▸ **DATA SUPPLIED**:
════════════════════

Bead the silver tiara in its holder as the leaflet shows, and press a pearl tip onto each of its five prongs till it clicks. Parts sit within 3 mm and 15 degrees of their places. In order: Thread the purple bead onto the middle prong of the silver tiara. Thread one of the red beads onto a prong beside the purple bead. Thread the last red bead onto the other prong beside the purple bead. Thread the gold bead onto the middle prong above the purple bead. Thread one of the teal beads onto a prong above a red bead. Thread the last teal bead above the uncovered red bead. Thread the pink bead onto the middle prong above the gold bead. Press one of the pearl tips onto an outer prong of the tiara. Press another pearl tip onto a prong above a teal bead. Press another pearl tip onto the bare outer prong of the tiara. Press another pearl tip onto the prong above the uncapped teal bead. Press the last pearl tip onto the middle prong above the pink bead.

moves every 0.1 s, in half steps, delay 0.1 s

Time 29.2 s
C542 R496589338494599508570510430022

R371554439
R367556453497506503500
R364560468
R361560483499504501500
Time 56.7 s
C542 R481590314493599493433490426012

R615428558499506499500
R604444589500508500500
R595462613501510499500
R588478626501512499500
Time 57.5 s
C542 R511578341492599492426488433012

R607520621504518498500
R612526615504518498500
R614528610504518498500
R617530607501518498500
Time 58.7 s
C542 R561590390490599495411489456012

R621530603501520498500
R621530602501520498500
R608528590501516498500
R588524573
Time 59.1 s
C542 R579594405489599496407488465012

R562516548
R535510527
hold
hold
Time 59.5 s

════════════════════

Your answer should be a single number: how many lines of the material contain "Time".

6